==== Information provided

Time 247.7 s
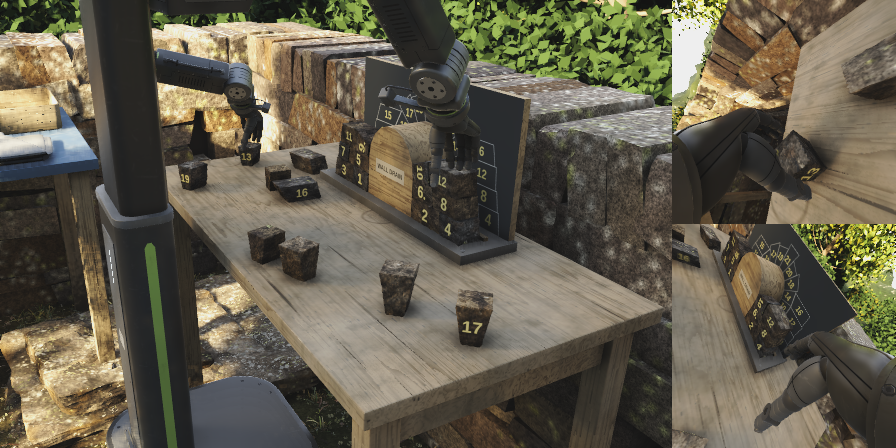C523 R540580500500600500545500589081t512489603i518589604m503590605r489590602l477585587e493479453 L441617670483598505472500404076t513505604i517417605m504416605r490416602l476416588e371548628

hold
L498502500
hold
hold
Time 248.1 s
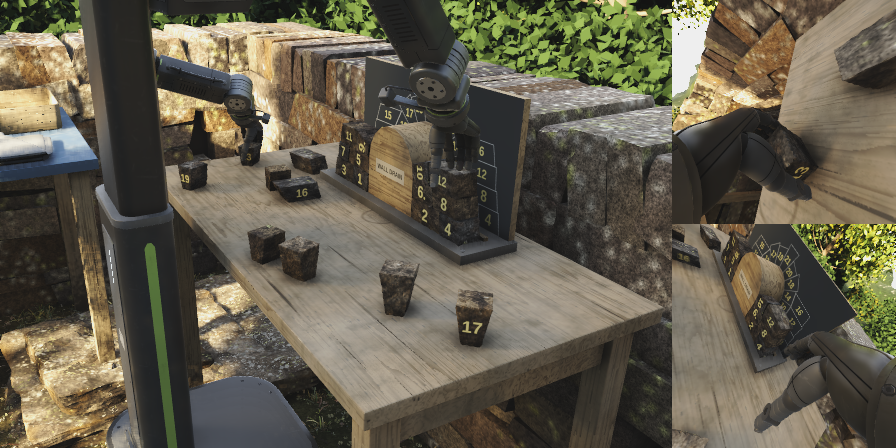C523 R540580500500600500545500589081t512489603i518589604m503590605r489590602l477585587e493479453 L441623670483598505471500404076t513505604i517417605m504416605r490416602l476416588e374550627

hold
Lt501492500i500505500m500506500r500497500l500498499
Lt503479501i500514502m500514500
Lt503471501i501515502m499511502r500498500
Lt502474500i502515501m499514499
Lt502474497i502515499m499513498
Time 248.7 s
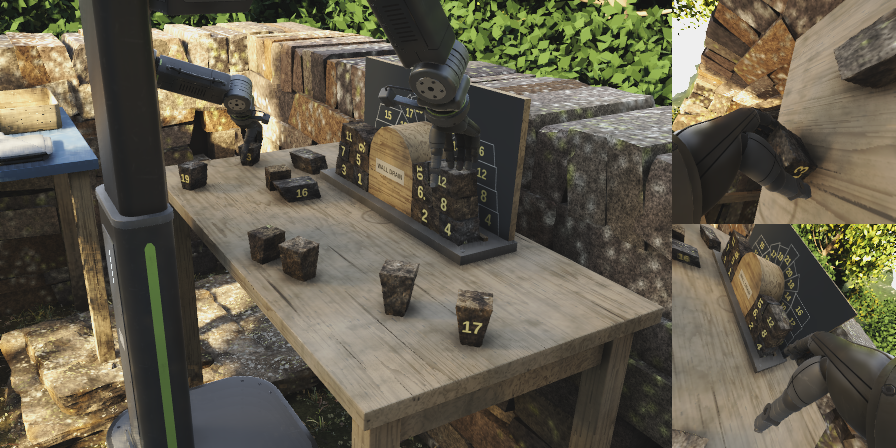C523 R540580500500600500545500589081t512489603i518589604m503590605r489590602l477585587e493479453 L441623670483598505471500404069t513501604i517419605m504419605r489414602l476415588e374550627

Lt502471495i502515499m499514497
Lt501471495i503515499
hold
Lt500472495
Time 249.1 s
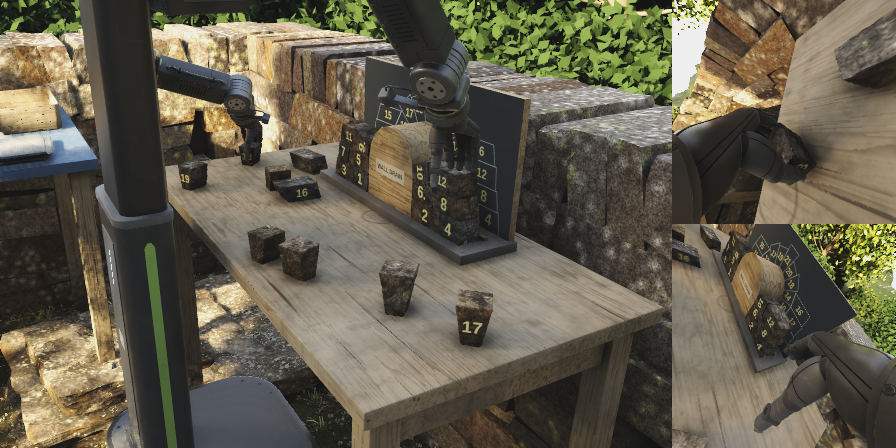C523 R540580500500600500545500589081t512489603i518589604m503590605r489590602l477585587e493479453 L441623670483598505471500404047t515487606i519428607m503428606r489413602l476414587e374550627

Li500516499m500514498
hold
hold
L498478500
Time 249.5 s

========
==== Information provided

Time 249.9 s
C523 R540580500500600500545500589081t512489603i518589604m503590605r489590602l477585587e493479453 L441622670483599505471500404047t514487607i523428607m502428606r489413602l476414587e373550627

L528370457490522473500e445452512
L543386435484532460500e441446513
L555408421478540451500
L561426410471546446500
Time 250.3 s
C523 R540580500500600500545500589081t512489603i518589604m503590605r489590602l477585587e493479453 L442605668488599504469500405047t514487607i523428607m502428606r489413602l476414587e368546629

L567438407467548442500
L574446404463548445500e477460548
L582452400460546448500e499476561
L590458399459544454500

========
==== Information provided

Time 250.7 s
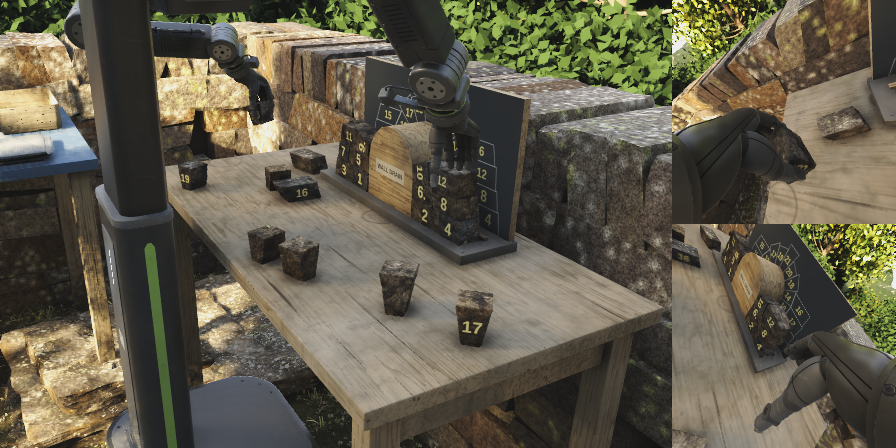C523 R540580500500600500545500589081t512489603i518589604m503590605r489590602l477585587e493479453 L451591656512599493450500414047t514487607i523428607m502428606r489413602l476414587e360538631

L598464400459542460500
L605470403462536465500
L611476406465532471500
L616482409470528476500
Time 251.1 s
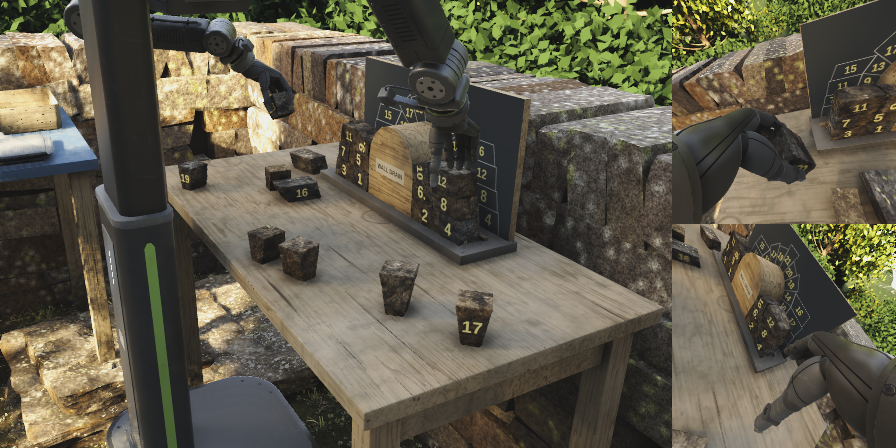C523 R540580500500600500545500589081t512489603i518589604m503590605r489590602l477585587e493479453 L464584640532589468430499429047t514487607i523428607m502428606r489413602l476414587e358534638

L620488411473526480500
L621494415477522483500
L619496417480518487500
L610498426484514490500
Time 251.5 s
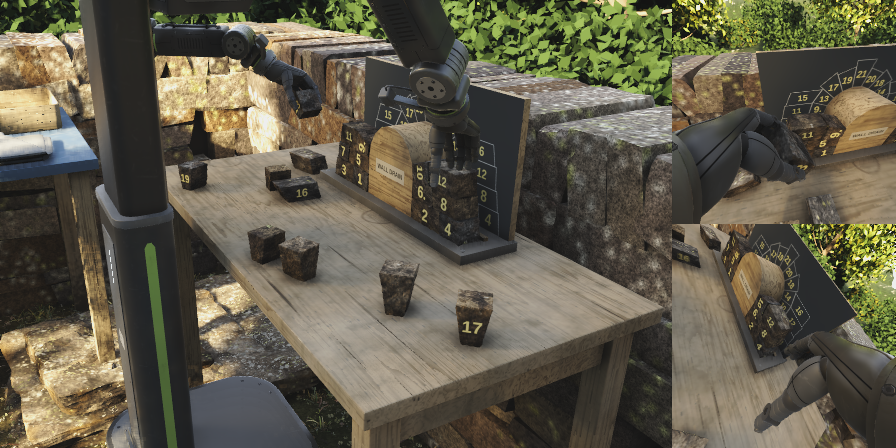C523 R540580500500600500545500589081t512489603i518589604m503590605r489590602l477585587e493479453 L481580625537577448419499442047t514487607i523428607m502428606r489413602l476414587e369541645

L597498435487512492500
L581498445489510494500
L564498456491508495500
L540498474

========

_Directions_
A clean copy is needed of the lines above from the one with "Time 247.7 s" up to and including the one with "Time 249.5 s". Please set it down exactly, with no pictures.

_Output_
Time 247.7 s
C523 R540580500500600500545500589081t512489603i518589604m503590605r489590602l477585587e493479453 L441617670483598505472500404076t513505604i517417605m504416605r490416602l476416588e371548628

hold
L498502500
hold
hold
Time 248.1 s
C523 R540580500500600500545500589081t512489603i518589604m503590605r489590602l477585587e493479453 L441623670483598505471500404076t513505604i517417605m504416605r490416602l476416588e374550627

hold
Lt501492500i500505500m500506500r500497500l500498499
Lt503479501i500514502m500514500
Lt503471501i501515502m499511502r500498500
Lt502474500i502515501m499514499
Lt502474497i502515499m499513498
Time 248.7 s
C523 R540580500500600500545500589081t512489603i518589604m503590605r489590602l477585587e493479453 L441623670483598505471500404069t513501604i517419605m504419605r489414602l476415588e374550627

Lt502471495i502515499m499514497
Lt501471495i503515499
hold
Lt500472495
Time 249.1 s
C523 R540580500500600500545500589081t512489603i518589604m503590605r489590602l477585587e493479453 L441623670483598505471500404047t515487606i519428607m503428606r489413602l476414587e374550627

Li500516499m500514498
hold
hold
L498478500
Time 249.5 s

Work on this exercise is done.